The Endangered Species Act will turn 40 soon, and it’s experiencing something of a midlife crisis.
When he signed the ESA into law in 1973, President Nixon praised the act for protecting “an irreplaceable part of our national heritage – threatened wildlife.” At the time, the bald eagle was down to fewer than 500 breeding pairs. Other beloved species – the whooping crane, the gray whale, the peregrine falcon – were also on the brink of extinction. The new law provided legal protections for those animals as well as the places they lived. In many cases, the act has worked as intended. Dozens of species have recovered.

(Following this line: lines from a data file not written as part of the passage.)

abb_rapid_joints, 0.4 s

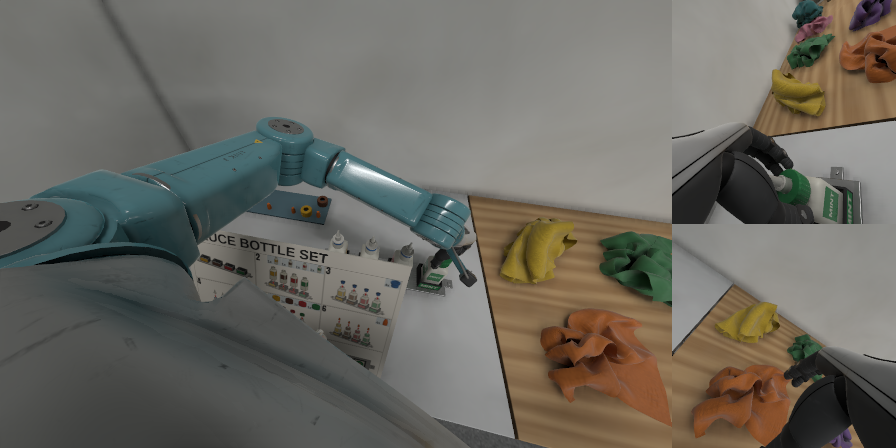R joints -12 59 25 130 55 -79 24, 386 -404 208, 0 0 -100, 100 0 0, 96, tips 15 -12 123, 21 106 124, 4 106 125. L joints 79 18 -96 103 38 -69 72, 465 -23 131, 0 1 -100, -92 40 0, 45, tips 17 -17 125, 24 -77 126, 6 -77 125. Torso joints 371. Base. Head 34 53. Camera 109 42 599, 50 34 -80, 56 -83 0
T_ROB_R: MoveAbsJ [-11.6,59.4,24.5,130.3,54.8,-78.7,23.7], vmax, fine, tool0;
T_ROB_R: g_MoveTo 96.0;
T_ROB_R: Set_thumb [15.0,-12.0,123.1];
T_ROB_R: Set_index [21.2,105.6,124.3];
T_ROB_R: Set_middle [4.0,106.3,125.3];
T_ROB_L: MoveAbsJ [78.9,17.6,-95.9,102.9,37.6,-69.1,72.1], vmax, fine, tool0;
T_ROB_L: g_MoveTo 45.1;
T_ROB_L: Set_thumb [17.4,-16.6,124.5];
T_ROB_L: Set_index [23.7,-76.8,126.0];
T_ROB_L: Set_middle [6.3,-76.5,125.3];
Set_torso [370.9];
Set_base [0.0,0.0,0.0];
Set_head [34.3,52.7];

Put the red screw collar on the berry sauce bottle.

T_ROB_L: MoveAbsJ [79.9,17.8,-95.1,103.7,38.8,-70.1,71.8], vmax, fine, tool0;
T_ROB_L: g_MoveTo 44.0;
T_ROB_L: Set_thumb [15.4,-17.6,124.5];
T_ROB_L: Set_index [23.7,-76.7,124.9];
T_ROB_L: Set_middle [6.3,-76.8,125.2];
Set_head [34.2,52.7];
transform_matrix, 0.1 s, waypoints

But in the epoch of climate change events appear to have overtaken the ESA. Environmentalists, for the most part, are preoccupied with global warming and don’t focus on individual flora and fauna as they once did. The climate threat appears to have overwhelmed the strength of the law. It is no longer just logging in a certain forest tract or use of a given pesticide that endangers species. They must also grapple with the asymmetrical dangers of climate chaos: warming, sure, and along with it the loss of prey, or the appearance of new predators, or the disappearance of their only habitat.

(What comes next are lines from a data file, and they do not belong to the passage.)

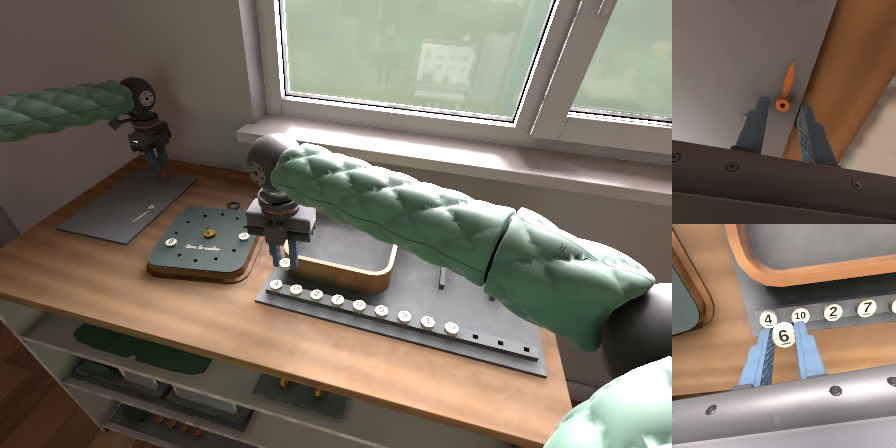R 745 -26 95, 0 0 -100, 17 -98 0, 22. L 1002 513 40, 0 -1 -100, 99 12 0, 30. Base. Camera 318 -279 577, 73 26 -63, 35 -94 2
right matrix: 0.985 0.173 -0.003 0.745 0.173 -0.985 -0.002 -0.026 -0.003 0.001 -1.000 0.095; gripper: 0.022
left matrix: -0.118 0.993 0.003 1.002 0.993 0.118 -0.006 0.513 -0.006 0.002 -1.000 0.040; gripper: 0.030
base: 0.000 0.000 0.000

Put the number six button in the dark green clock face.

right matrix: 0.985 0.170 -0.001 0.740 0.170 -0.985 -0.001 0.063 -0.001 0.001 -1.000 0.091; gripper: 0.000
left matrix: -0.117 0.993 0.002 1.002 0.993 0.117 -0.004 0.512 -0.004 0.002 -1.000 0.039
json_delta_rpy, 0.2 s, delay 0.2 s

In an effort to respond to the new reality, some green groups have launched a what they call a “bioblitz,” besieging the US Fish and Wildlife Service with petitions calling for plants and animals to be placed on the endangered species list. Environmental organizations have filed requests for more than 1,200 species during the last four years; by comparison, the previous decade saw an average of 20 petitions annually. Federal wildlife agents have pushed back and, complaining that they are overburdened, are asking Congress to cap how much effort they can spend on reviewing petitions. In his article revisiting the plight of the northern spotted owl (“Last Stand,” this issue), Eric Wagner perfectly sums up the dilemma: “Putting a halt to the logging of a particular age of tree on so many acres of land is one thing. Trying to compel the overhaul of an economy lubricated almost entirely by fossil fuels for the sake of nanook? Quite another.”

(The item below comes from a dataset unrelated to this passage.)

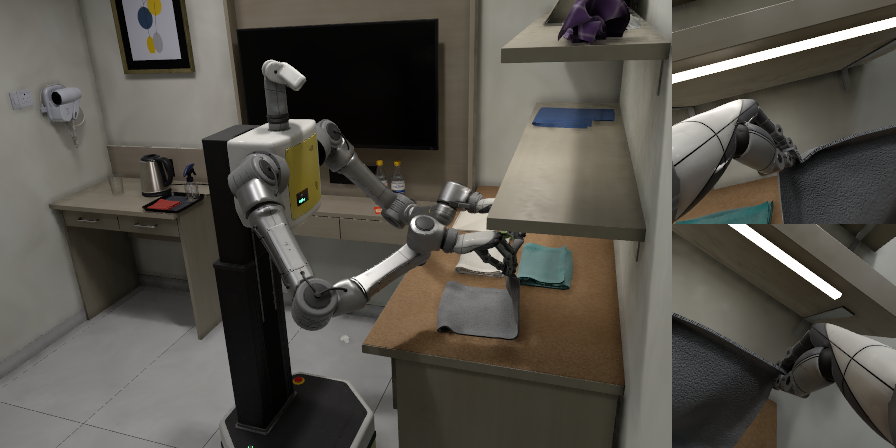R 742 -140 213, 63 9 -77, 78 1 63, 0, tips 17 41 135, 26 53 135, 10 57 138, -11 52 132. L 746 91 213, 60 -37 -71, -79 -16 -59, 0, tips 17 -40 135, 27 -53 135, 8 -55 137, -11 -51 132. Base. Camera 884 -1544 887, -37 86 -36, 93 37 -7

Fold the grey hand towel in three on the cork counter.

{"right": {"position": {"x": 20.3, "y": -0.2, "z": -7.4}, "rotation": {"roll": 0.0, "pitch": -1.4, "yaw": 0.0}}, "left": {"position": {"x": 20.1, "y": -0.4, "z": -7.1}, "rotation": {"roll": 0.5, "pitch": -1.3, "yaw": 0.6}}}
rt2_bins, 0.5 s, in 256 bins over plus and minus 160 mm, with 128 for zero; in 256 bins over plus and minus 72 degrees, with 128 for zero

If anything, that’s an understatement. The Fish and Wildlife Service is in no position to determine how a new coal-fired power plant in Pennsylvania will impact the California pika or the whitebark pines of Colorado.
Which isn’t to say the ESA doesn’t matter anymore. Quite the contrary: As we bulldoze toward the sixth mass extinction in Earth’s history, the law is more important than ever. But if it’s going to work, it needs to be updated – or rethought. Protecting individual species is no longer sufficient (if it ever was). Now, we need to protect whole classes of species and entire ecosystems, as the Obama administration recently did when, to its credit, it listed a group of 48 Hawaiian birds and plants.
By acknowledging nature’s right to exist, the ESA represented a watershed in ecological thought. If we can adapt the ESA to the challenges of global warming, it will bring the law full circle. Using the act to address climate change can be the ultimate expression of ecological solidarity: In defending other species’ intrinsic rights, we also defend our own.